Nicht nur im Schacht, dem "Wohnzimmer" der Gruppe, sondern auch rund um die Einstiegslöcher herum liegen leere Klebstofftuben. Ihren Inhalt haben die Kinder ausgeschnüffelt. Eine billige Form, sich in einen Rauschzustand zu versetzen, den Schrecken des Alltags auf und unter der Straße für einige Stunden zu vergessen. "Es gibt Gruppen, die schnüffeln, andere wiederum sind sauber", unterscheidet Vira Koshyl, die Leiterin der Caritas-Straßenkindertagesheimstätte in Kiew. Für gewöhnlich suchen sich die Kinder Behausungen in der Nähe von Märkten und Warenhäusern. Mit Betteln, Autowaschen und anderen Arbeiten für die Marktstandler können sie sich dort am ehesten die benötigten Griwni für den Klebstoff, aber vor allem für ihr tägliches Überleben beschaffen. Diese Gelegenheitsarbeiten sollen aber nicht darüber hinwegtäuschen, dass alle Straßenkinder kriminell sind, stellt Koshyl unumwunden fest. Schwierigkeiten mit der Polizei stehen deswegen an der Tagesordnung.
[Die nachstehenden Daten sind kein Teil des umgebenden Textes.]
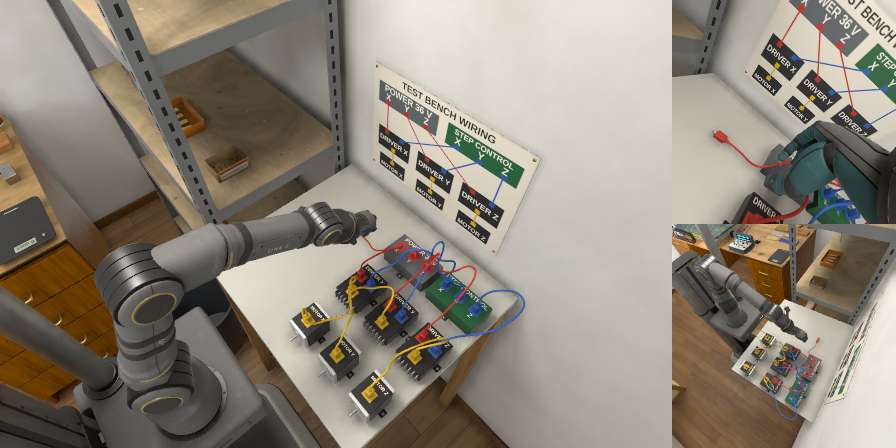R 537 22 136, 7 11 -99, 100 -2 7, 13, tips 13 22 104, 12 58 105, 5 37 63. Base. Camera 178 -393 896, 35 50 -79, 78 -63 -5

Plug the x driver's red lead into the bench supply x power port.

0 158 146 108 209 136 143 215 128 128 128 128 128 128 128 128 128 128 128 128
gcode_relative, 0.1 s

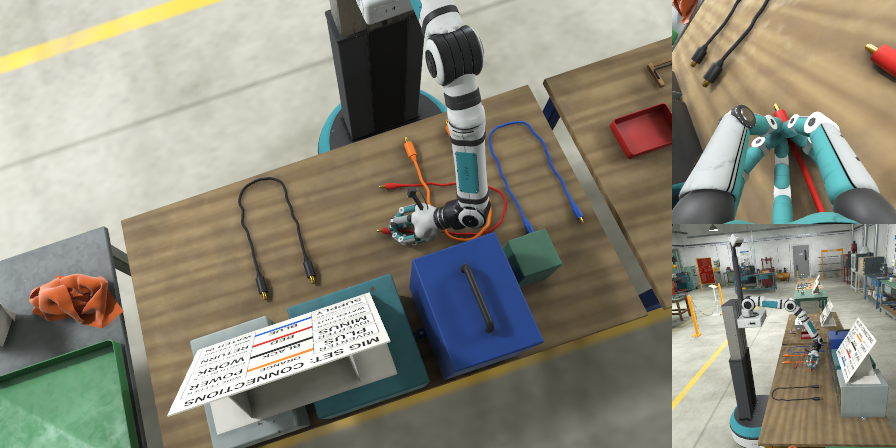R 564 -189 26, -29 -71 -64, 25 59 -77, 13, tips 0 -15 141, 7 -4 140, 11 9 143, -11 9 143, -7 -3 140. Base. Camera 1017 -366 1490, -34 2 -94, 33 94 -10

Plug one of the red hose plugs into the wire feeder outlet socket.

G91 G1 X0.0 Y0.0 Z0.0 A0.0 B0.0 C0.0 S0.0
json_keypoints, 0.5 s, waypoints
Von "Säuberungsaktionen" in den Kanälen und Schächten, von Tränengasangriffen und Toten ist die Rede.

Zugvögeln gleich

Im Sommer sind die Straßenkinder im warmen Süden des Landes, im Winter ziehen sie in die reichere Stadt zurück. Sieben Mal wurde Valerij aus dem Zug geschmissen, bis er es von Odessa nach Kiew geschafft hat. Vira Koshyl nimmt ihn heute mit in das Caritas-Tagesheim, von Kindern und Betreuern kurz "Aspern" genannt, weil es von besagter Wiener Pfarre maßgeblich unterstützt wird. Anna Kupcova vom städtischen Sozialamt nennt "Aspern" ein Modell für weitere, diesmal von der Stadt Kiew finanzierte und betriebene Heime. In den nächsten Jahren soll in jedem der zehn Bezirke der ukrainischen Hauptstadt eines eingerichtet werden. Nach der Höhe des dafür vorgesehenen Budgets befragt, sucht die Vertreterin der Stadt aber nach Ausflüchten. Vira Koshyl zieht ihre Augenbrauen in die Höhe. Zweifel an der Umsetzbarkeit des wichtigen Vorhabens scheinen daher also durchaus angebracht.
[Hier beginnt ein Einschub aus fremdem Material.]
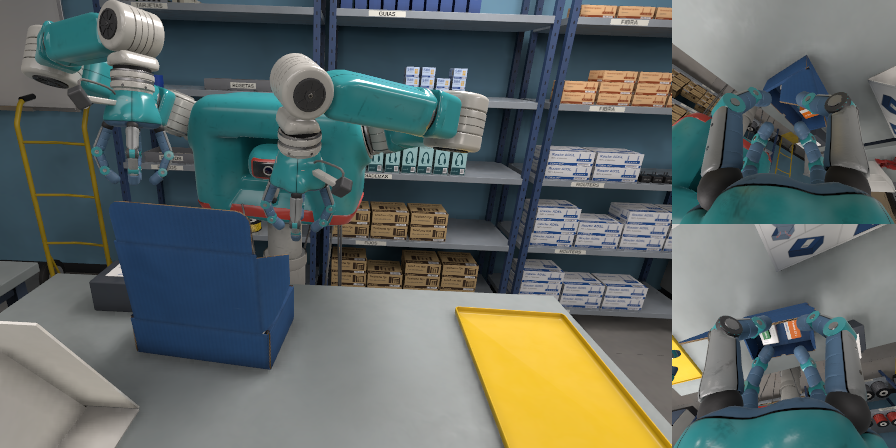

Zweifellos jedoch ein fescher Bub ist Valerij, als er nach Dusche und neuer Einkleidung aus dem Bad kommt. Jammerschade, dass er wegen der fehlenden Möglichkeiten am Abend wieder auf die Straße, in den Dreck, in Elend und Gefahr zurück muss. Ein Wechselbad an Geborgenheit und Verstoßensein für die Kinder. Tag und Nacht, hell und dunkel - die Volksschüler in Charkov haben heute diese Worte gelernt, die das Leben der Straßenkinder in der Ukraine bestimmen. Auf dem Rückweg von der Kinderbetreuungsstätte ins Hotel geht der Blick hinauf zum Fast-noch-Vollmond. Es ist Nacht und doch auch Tag, es ist zwar dunkel und doch auch hell. Das Wort für diese Stimmung fehlt den Kindern noch in ihrem Wortschatz. In ihrem Erfahrungsschatz aber haben sie es bereits. Das Wort heißt Caritas.